= Bobelle Sconiers Harrell =

American pilot (1923–2012)

Ina Bobelle "Bobbie" Wright Sconiers Harrell (1923-2012) was a pharmacist and pilot who was awarded the Congressional Gold Medal (as part of the Civil Air Patrol) on December 10, 2014.

Harrell was born in Fort Walton Beach, and was the first female student admitted to the School of Pharmacy at what is today Auburn University, and was then Alabama Polytechnic Institute. She graduated in 1944 at the top of her class with Phi Kappa Phi and Cardinal Key honors. She later became one of the first women licensed to practice pharmacy in Florida. She was also licensed to practice pharmacy in Alabama.

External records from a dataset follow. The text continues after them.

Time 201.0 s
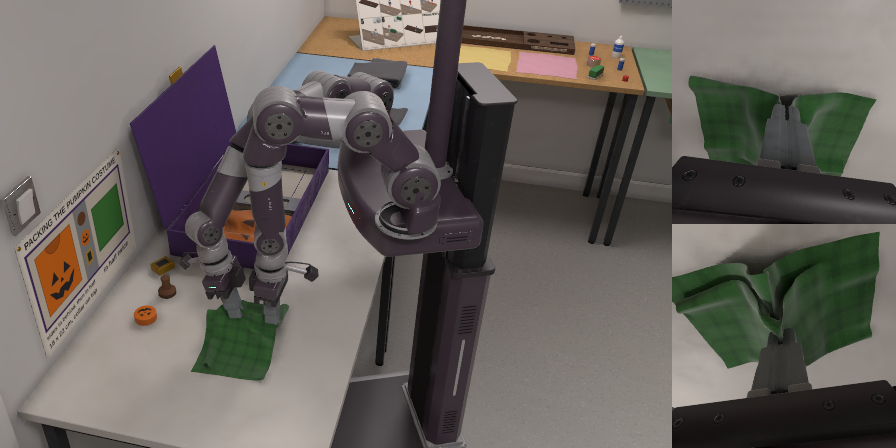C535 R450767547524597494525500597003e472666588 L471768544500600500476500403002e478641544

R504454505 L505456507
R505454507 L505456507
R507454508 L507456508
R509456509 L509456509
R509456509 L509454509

Bobelle had married at age 18, to 1st Lt. Ewart T. Sconiers, but he died while imprisoned as a POW during World War II in Stalag Luft III (of “The Great Escape” fame). Shortly before Bobelle died, she learned his remains had been found. She and her second husband, Philip B. Harrell, owned Harrell's Drug Store from 1956 through 1982.

According to her own journal, she made her first solo flight on April 5, 1945. That year she received a pilot's license and was trained to fly missions with the Civil Air Patrol. Bobelle moved to Crestview in 1946, where she worked at Brackin's Pharmacy and flew with the patrol between Pensacola and Birmingham off and on for two years.